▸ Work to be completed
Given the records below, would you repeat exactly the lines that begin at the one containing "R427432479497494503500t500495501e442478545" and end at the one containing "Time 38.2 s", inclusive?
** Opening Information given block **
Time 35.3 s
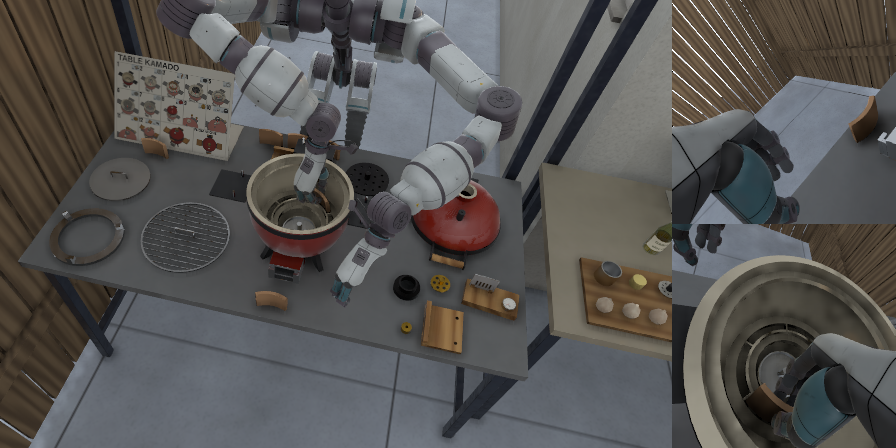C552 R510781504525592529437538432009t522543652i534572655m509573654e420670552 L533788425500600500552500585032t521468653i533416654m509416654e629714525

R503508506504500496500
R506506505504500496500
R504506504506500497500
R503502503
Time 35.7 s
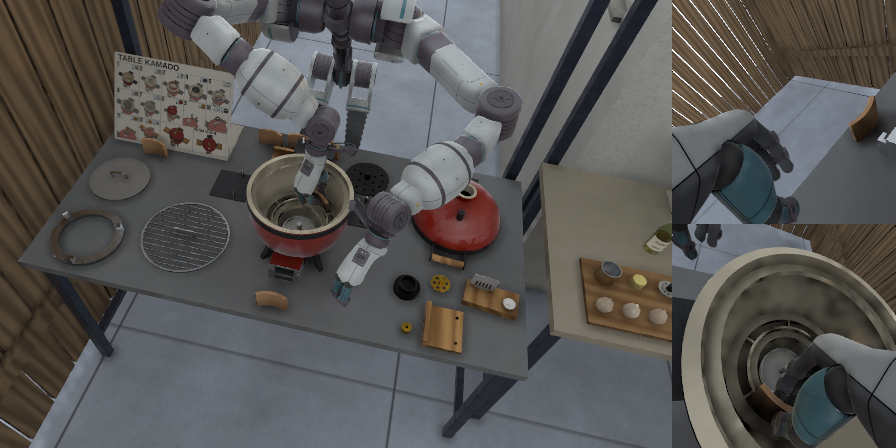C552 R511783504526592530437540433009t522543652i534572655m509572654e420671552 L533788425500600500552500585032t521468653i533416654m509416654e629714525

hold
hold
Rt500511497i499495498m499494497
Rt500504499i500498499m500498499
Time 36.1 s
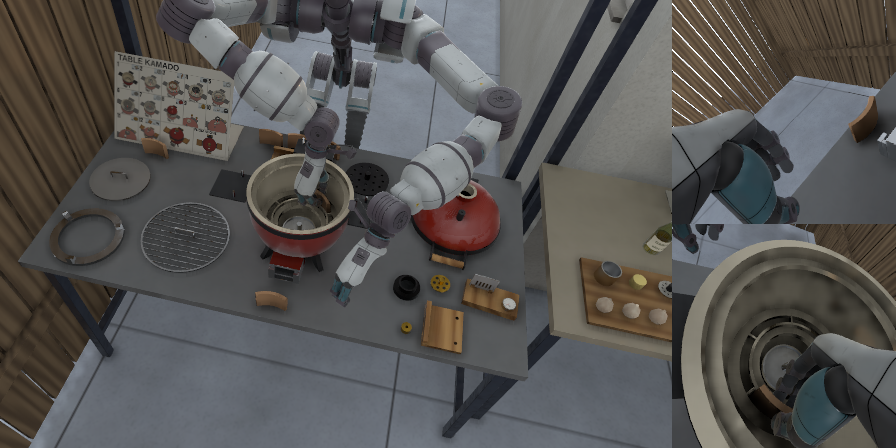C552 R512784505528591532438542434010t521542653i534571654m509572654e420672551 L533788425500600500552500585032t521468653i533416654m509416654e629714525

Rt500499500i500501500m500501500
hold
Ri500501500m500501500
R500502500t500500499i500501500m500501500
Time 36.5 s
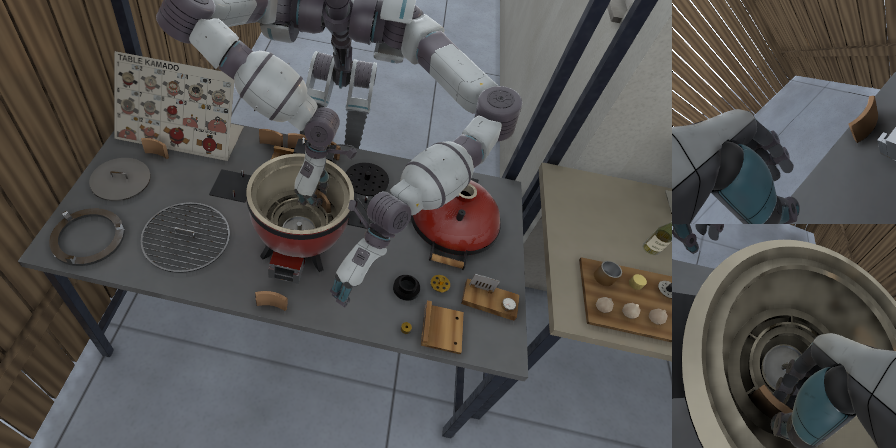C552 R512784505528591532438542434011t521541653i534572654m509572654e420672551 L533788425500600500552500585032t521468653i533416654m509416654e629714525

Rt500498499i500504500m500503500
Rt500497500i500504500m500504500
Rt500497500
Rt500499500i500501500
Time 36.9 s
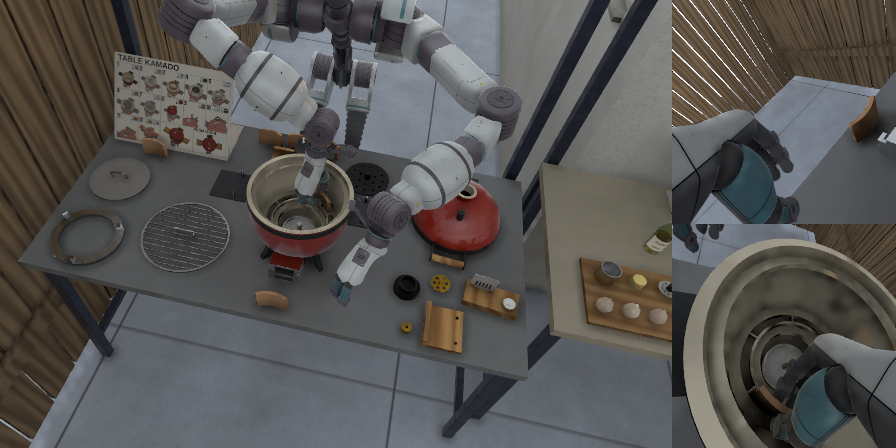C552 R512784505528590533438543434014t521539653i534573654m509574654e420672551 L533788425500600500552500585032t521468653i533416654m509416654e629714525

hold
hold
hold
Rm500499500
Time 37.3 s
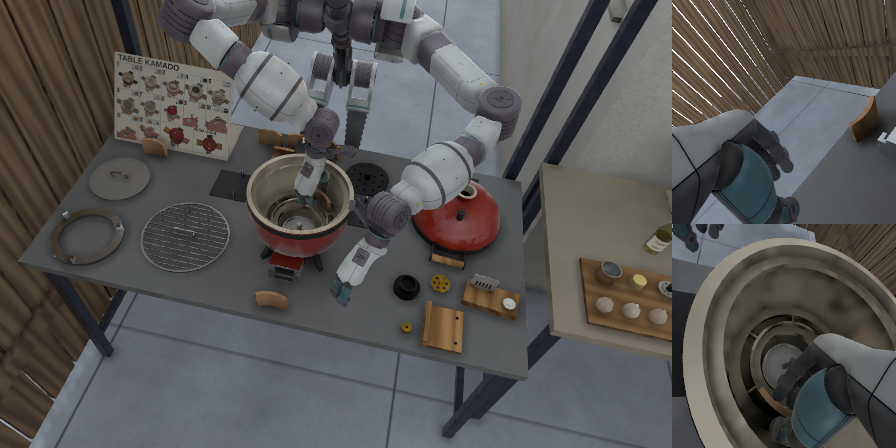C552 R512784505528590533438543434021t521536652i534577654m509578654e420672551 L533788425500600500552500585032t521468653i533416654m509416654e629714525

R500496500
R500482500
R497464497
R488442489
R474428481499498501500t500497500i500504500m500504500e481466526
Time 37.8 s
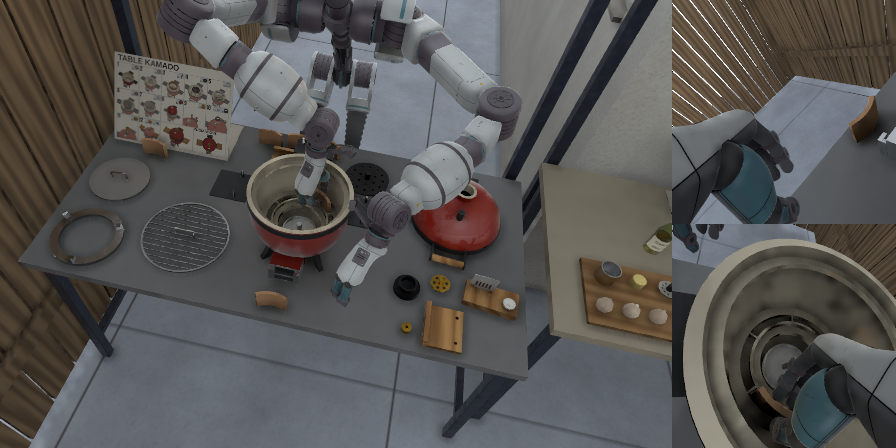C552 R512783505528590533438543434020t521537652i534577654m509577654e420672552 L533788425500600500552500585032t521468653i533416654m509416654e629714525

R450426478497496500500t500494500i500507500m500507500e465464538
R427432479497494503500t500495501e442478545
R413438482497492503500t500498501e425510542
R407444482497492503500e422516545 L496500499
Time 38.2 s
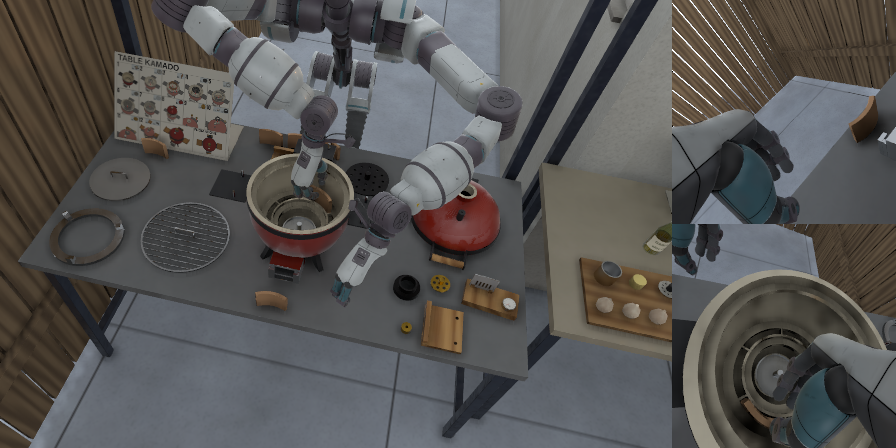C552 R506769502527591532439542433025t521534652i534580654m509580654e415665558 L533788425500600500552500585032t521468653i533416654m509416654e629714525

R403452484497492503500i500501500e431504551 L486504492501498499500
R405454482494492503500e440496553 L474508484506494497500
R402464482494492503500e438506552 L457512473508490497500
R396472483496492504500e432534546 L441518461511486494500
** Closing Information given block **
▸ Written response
R427432479497494503500t500495501e442478545
R413438482497492503500t500498501e425510542
R407444482497492503500e422516545 L496500499
Time 38.2 s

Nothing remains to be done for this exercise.